A shareholder seeking redemption of his Series A Shares shall pay to the Corporation a redemption fee equal to 5% of the redemption amount within the 1st year of ownership of Series A Shares, 4% of the redemption amount within the 2nd year of ownership of Series A Shares, and 3% of the redemption amount within the 3rd year of ownership of Series A Shares, and 0% for all subsequent years. This fee may be entirely or partially waived at the sole discretion of the Board of Directors.
Funds available to satisfy redemption requests will be obtained by the Corporation solely from collections from any Note Maturities (any First Mortgage Notes that have been satisfied). In the event that funds collected from Note Maturities are inadequate to meet all the redemption requests prior to the end of the applicable 90-day period, then the Corporation will have such additional time as reasonably necessary to secure additional Note Maturities in order to pay the redemption amounts without causing any damage to the Corporation or its investments. The Board of Directors shall have complete discretion to do what it believes is in the best interests of the Corporation, its investments, and all other shareholders not requesting redemption.

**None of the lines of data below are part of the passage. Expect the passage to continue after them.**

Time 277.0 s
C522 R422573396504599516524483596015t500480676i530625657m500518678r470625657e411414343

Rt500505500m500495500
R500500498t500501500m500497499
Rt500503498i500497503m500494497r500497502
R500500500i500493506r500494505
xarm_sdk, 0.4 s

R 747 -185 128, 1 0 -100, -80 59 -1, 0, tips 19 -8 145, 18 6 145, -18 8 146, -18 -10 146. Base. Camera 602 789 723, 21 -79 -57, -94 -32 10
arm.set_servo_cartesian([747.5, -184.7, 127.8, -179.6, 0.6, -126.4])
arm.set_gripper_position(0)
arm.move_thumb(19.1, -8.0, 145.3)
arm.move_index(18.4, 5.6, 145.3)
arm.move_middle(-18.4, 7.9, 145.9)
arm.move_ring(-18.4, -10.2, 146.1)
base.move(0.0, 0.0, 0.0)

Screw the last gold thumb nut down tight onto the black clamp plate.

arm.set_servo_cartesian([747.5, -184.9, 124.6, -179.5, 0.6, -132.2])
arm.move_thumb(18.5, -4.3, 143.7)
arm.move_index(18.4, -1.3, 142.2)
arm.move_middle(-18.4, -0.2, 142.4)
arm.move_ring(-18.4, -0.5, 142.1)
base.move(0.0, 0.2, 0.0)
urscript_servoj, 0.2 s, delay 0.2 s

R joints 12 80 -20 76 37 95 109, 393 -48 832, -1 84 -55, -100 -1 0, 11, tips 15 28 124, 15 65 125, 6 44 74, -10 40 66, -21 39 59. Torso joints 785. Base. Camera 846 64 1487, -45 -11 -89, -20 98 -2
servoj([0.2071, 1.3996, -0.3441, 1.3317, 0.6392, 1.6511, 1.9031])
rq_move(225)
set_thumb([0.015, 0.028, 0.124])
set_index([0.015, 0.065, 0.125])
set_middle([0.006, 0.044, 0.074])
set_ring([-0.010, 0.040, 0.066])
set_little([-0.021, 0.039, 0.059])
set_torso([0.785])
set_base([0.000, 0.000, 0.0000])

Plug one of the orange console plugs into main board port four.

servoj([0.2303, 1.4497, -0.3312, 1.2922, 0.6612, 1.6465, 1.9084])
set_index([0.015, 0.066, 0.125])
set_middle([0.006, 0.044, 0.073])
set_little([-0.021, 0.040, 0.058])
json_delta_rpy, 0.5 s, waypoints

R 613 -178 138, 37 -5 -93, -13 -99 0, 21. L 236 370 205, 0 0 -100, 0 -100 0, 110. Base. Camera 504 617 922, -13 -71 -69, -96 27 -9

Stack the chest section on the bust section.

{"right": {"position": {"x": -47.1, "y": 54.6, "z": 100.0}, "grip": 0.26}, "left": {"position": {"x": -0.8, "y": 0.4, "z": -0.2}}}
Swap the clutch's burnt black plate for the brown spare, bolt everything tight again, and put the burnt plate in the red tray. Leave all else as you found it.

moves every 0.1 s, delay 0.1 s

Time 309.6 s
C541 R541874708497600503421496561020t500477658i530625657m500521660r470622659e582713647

In the event that some First Mortgage Notes became non-performing and the Corporation must write down the value of such loans on the books of the Corporation, or if for other reasons, in the reasonable judgment of the Board-of Directors, the Corporation's assets have a liquidation value of less than book value, then the Board of Directors, in its sole discretion, may withhold a portion of a stockholder's redemption payment until final liquidation of the Corporation in an amount that would sufficiently cover an estimated shortfall.
(e) No Conversion. The Series A Preferred Shares shall not be convertible into common Stock.
(f) Dissolution. In the event of any voluntary or involuntary dissolution, liquidation or winding up of the affairs of the corporation, then, before any distribution or payment shall be made to the holders of the common shares, the holders of the Series A Preferred Shares shall be entitled to be paid in full an amount equal to $100 per Series A Preferred Share together with accrued dividends to such distribution payment date, whether or not earned or declared.
If, on any voluntary or involuntary liquidation, dissolution or winding up of the affairs of the corporation, the assets of the corporation are insufficient to permit full payment to the Series A Preferred shareholders as herein provided, then the holders of Series A Preferred Shares shall share ratably in any distribution of assets in proportion to the full amounts to which they would otherwise be respectively entitled.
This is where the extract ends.